Gov. Brown Nominates Leondra Kruger to Supreme Court

By Mark Wilson, Esq. on November 25, 2014 | Last updated on March 21, 2019

Leondra Who? Leondra Kruger, that's who. Kruger was nominated by Governor Jerry Brown to fill the seat vacated by Justice Joyce Kennard, who retired in April. Kennard's seat has been vacant since then, requiring various justices of the courts of appeal to sit in on cases in order to fill the seventh seat.

Kruger's nomination is a "mind blower," reported the Los Angeles Times, because, at 38, she's barely old enough to hold the position. That's not to say she's not qualified: With papers chased from Harvard and Yale, and a former boss named John Paul Stevens, she's legal eagle enough to sit on the state's highest court.

Bona Fides

Kruger is from Los Angeles and has spent most of her career in government. She currently works in the U.S. Department of Justice's Office of Legal Counsel, but has also worked for the U.S. Solicitor General, where she argued 12 cases in front of the U.S. Supreme Court on behalf of the government.

But during all that time, she hasn't been back to California. Santa Clara University law professor Gerald Uelmen told the Times that Kruger has never practiced law in California and hasn't been in California for the last 20 years, since she went to Harvard for her undergraduate degree. This, in itself, would be the biggest question surrounding a Kruger nomination: She's nominally from California, but apparently hasn't had that much invested in the state in a long time.

If confirmed (and why wouldn't she be?), Kruger would be the second African American appointed to the state's highest court. Justice Janice Rogers Brown, the court's first African American member, left in 2005 for a seat on the D.C. Circuit Court of Appeals.

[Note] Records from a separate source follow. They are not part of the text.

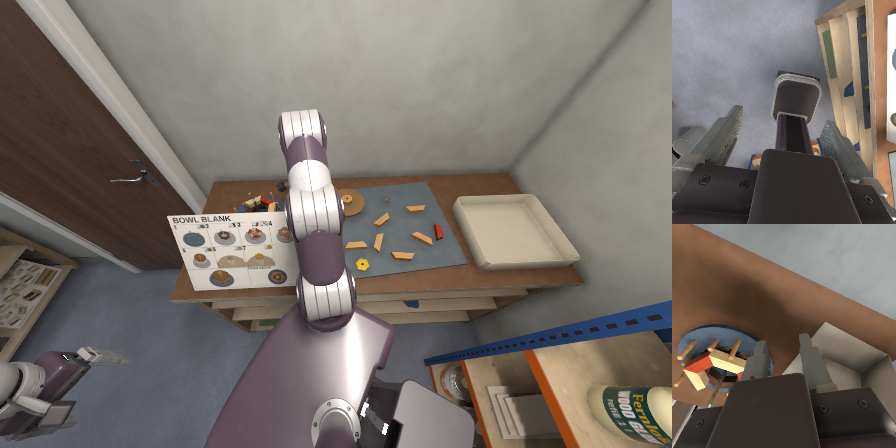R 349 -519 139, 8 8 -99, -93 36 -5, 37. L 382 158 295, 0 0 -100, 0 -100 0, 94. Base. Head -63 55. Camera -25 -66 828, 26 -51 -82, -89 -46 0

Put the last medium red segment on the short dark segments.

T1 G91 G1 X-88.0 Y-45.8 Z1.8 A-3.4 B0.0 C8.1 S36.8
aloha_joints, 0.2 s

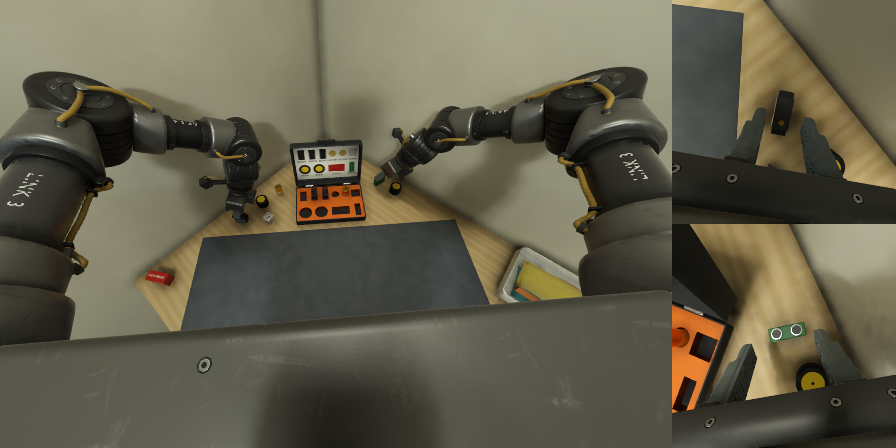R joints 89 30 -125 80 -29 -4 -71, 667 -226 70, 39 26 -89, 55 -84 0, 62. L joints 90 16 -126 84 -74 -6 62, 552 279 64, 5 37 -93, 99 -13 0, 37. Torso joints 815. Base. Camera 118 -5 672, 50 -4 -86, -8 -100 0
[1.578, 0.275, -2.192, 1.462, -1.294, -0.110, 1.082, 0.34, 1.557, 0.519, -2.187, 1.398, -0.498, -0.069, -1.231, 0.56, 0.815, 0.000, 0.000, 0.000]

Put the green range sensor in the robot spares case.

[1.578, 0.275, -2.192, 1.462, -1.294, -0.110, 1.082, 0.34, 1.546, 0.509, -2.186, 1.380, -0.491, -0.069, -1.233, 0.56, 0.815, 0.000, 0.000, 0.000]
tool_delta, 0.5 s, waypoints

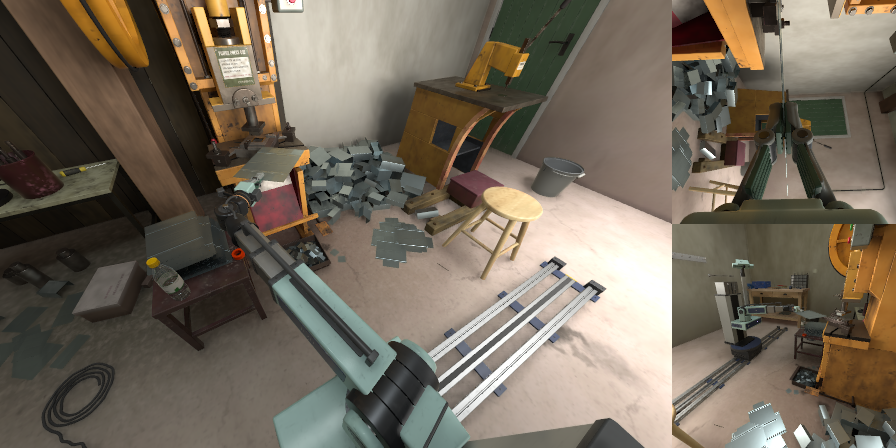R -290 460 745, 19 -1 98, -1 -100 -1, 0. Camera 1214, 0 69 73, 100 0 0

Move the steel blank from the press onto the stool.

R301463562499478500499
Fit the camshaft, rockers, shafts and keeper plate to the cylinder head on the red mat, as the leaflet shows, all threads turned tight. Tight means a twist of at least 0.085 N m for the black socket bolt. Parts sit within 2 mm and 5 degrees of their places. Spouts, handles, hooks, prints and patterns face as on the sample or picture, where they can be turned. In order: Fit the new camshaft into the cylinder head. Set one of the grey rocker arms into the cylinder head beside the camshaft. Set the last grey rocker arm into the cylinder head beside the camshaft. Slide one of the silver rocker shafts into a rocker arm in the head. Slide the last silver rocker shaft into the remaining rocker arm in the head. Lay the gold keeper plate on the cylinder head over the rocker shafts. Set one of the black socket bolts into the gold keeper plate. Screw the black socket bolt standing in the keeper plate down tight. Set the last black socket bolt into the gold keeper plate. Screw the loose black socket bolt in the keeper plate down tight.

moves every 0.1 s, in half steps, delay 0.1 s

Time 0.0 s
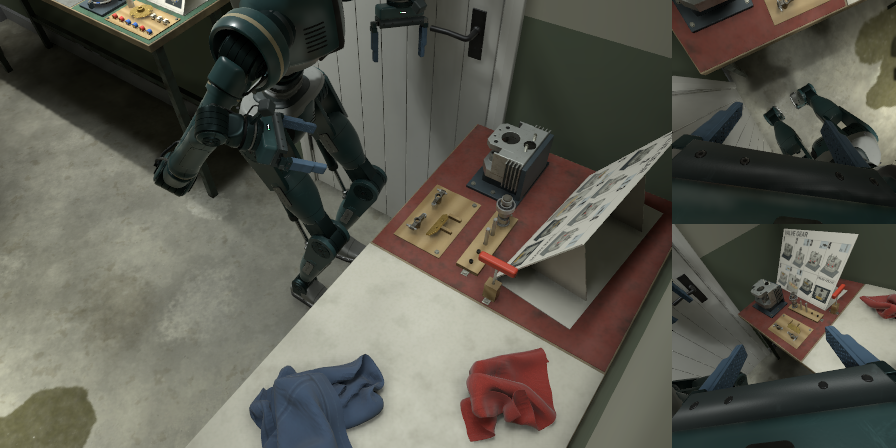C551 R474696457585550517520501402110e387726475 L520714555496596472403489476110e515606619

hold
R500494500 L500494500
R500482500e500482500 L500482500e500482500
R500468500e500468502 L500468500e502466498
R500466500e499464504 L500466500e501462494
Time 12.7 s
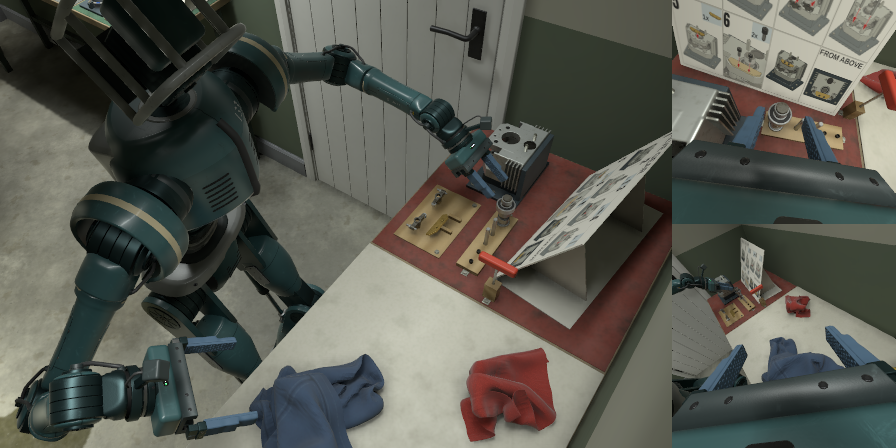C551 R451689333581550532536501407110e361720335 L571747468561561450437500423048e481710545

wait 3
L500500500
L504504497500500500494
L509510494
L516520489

In his second stint as governor, Brown has nominated diverse justices to the Supreme Court. In 2011, he nominated Berkeley law professor Goodwin Liu, and earlier this year nominated Stanford law professor Mariano Florentino-Cuellar to the seat that Justice Marvin Baxter will vacate in January. Well, they're all ethnically diverse, anyway. Liu, Cuellar, and Kruger all graduated from Yale Law School, as did Brown himself.